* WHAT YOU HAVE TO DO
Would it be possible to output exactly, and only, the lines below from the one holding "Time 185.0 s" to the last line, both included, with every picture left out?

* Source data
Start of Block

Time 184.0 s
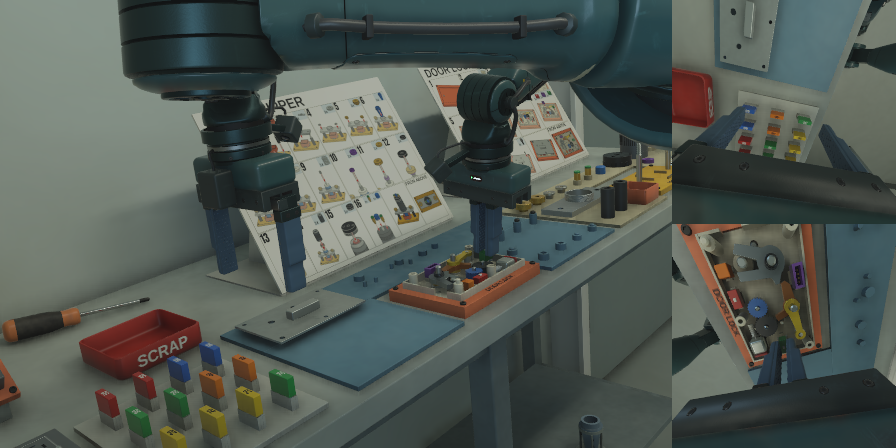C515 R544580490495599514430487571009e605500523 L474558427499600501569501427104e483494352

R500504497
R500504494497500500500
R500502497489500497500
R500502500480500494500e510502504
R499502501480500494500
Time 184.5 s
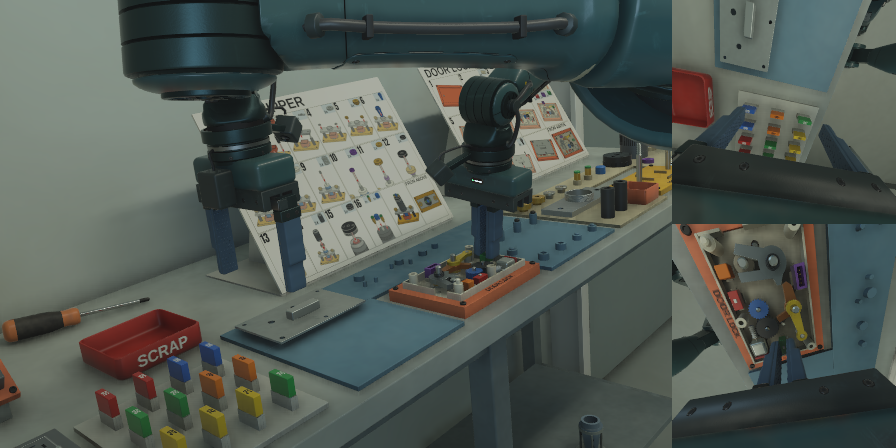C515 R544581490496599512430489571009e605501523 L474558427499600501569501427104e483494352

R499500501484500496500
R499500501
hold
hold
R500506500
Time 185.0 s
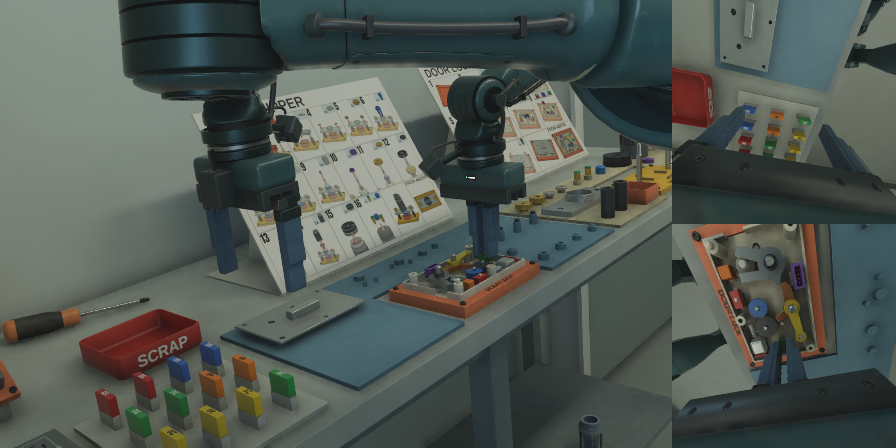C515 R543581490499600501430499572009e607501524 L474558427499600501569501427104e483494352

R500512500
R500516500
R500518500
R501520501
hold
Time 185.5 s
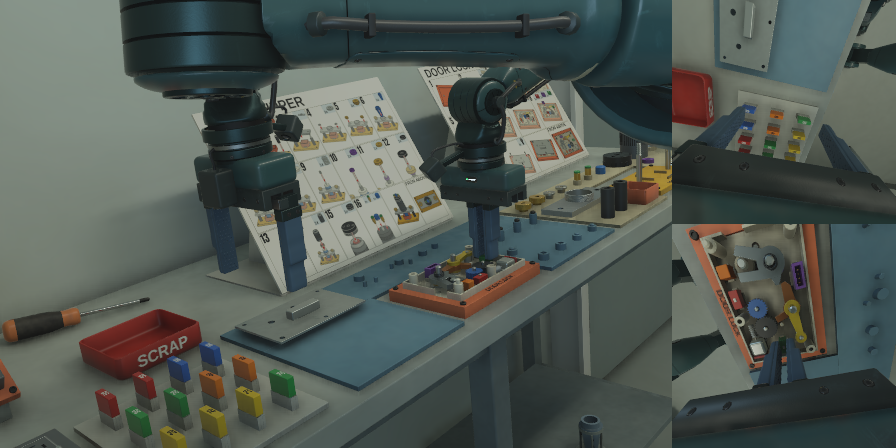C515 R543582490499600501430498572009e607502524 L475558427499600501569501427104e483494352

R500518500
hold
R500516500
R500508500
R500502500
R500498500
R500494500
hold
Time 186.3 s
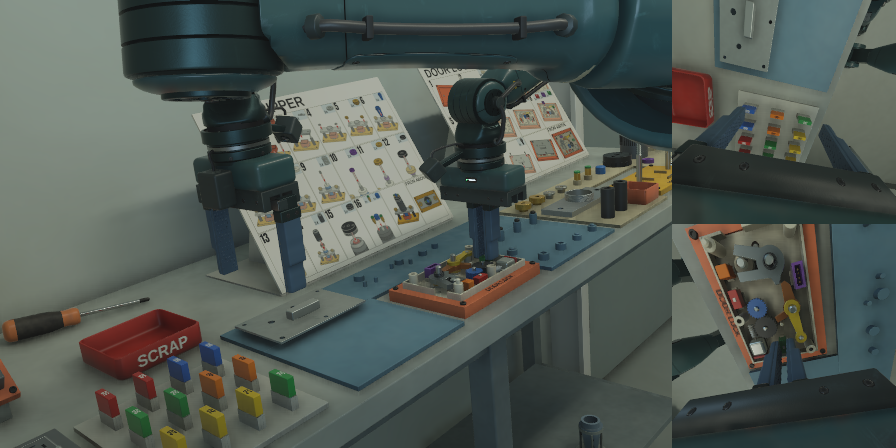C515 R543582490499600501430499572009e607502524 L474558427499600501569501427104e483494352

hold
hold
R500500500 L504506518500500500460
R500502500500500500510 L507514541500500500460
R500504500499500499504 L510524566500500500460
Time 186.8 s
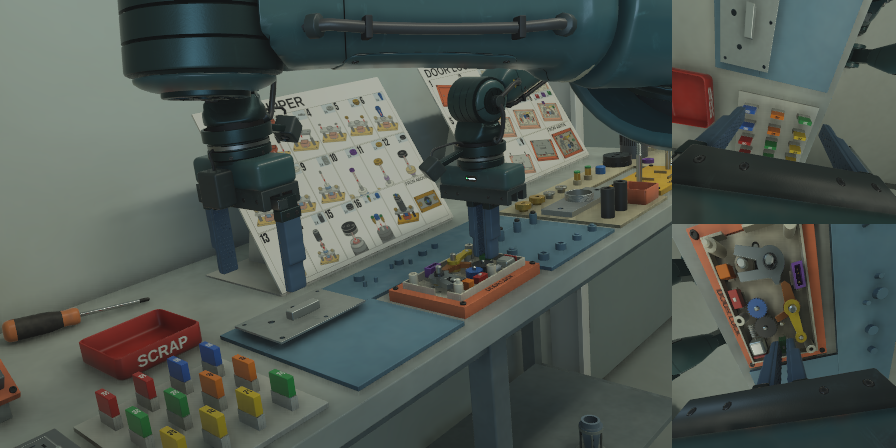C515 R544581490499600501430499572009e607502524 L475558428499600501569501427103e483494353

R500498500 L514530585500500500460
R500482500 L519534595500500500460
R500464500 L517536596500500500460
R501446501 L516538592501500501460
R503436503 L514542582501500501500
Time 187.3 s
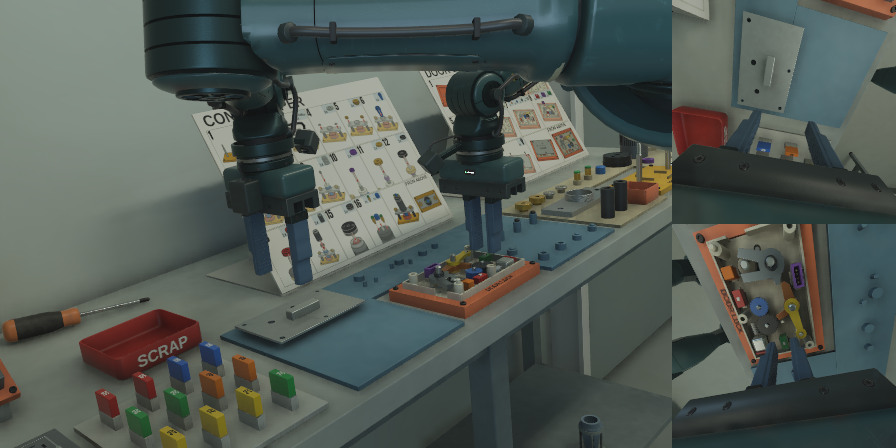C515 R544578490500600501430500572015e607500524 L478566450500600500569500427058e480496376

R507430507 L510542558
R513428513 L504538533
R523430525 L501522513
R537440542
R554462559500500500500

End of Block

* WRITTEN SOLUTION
Time 185.0 s
C515 R543581490499600501430499572009e607501524 L474558427499600501569501427104e483494352

R500512500
R500516500
R500518500
R501520501
hold
Time 185.5 s
C515 R543582490499600501430498572009e607502524 L475558427499600501569501427104e483494352

R500518500
hold
R500516500
R500508500
R500502500
R500498500
R500494500
hold
Time 186.3 s
C515 R543582490499600501430499572009e607502524 L474558427499600501569501427104e483494352

hold
hold
R500500500 L504506518500500500460
R500502500500500500510 L507514541500500500460
R500504500499500499504 L510524566500500500460
Time 186.8 s
C515 R544581490499600501430499572009e607502524 L475558428499600501569501427103e483494353

R500498500 L514530585500500500460
R500482500 L519534595500500500460
R500464500 L517536596500500500460
R501446501 L516538592501500501460
R503436503 L514542582501500501500
Time 187.3 s
C515 R544578490500600501430500572015e607500524 L478566450500600500569500427058e480496376

R507430507 L510542558
R513428513 L504538533
R523430525 L501522513
R537440542
R554462559500500500500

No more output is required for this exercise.